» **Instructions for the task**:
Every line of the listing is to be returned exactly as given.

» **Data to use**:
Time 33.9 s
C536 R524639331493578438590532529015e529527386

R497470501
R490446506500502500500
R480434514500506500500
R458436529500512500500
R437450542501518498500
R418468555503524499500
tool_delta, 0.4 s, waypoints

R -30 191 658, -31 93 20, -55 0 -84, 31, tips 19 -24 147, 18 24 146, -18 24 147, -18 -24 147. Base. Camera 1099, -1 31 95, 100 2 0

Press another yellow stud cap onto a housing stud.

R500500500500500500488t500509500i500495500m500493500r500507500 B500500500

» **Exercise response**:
Time 33.9 s
C536 R524639331493578438590532529015e529527386

R497470501
R490446506500502500500
R480434514500506500500
R458436529500512500500
R437450542501518498500
R418468555503524499500
tool_delta, 0.4 s, waypoints

R -30 191 658, -31 93 20, -55 0 -84, 31, tips 19 -24 147, 18 24 146, -18 24 147, -18 -24 147. Base. Camera 1099, -1 31 95, 100 2 0

Press another yellow stud cap onto a housing stud.

R500500500500500500488t500509500i500495500m500493500r500507500 B500500500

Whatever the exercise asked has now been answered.